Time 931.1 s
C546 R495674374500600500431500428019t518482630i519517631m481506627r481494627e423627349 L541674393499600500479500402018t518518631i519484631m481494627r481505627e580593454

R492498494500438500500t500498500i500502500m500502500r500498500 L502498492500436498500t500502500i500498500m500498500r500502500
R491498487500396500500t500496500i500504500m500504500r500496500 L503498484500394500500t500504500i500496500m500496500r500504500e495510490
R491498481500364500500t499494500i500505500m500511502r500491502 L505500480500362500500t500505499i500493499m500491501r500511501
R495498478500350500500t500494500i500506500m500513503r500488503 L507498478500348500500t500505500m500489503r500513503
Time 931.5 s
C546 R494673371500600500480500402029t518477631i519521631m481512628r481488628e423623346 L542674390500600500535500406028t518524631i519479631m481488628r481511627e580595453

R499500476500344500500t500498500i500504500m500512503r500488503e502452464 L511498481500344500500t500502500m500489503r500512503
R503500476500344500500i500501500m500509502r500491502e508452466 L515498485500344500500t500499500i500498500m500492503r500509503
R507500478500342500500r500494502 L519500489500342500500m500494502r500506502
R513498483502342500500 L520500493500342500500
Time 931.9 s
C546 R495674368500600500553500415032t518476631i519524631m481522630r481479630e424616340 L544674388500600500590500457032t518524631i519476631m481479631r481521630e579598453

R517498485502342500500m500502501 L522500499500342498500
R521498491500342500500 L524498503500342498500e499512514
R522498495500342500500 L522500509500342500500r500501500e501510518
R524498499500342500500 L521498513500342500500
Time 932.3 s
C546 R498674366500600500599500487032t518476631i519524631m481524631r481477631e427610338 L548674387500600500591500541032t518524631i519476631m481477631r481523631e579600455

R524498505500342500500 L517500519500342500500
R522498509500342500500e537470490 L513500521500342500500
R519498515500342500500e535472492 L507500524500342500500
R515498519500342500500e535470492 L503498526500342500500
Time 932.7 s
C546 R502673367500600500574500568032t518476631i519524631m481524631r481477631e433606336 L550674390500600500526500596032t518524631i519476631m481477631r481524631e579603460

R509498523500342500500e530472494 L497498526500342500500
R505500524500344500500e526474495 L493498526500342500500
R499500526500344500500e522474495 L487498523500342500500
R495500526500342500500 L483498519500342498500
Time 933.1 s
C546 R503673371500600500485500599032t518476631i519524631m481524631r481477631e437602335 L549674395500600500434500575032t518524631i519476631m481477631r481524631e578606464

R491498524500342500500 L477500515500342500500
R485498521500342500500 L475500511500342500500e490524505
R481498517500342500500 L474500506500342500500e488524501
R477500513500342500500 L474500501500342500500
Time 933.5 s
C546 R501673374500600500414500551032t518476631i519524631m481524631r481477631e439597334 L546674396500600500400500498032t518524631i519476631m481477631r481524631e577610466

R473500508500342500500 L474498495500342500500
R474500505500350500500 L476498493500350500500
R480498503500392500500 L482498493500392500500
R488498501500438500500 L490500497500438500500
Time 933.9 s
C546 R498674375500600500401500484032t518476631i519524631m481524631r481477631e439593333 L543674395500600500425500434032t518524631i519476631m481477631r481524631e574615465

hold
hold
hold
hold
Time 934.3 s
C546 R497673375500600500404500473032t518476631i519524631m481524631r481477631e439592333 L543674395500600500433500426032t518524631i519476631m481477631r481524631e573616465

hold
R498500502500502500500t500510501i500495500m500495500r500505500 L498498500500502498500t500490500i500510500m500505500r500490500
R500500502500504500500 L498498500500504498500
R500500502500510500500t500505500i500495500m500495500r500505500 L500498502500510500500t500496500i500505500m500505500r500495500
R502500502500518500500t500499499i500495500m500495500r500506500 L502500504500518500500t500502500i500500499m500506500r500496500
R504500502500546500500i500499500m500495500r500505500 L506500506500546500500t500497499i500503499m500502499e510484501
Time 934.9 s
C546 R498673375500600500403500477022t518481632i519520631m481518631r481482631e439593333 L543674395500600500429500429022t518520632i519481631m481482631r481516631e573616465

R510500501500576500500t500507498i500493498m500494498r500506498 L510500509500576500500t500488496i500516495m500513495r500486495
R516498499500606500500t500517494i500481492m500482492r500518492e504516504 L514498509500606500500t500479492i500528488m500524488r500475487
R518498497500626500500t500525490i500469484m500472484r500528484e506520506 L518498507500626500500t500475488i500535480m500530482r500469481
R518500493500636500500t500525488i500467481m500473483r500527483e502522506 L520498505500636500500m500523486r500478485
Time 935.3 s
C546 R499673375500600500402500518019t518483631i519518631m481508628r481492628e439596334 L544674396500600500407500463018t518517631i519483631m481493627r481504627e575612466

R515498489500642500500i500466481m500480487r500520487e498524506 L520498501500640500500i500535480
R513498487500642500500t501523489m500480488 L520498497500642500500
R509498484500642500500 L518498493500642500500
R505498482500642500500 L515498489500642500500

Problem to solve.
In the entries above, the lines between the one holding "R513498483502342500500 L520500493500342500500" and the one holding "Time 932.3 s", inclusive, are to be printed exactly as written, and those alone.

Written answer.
R513498483502342500500 L520500493500342500500
Time 931.9 s
C546 R495674368500600500553500415032t518476631i519524631m481522630r481479630e424616340 L544674388500600500590500457032t518524631i519476631m481479631r481521630e579598453

R517498485502342500500m500502501 L522500499500342498500
R521498491500342500500 L524498503500342498500e499512514
R522498495500342500500 L522500509500342500500r500501500e501510518
R524498499500342500500 L521498513500342500500
Time 932.3 s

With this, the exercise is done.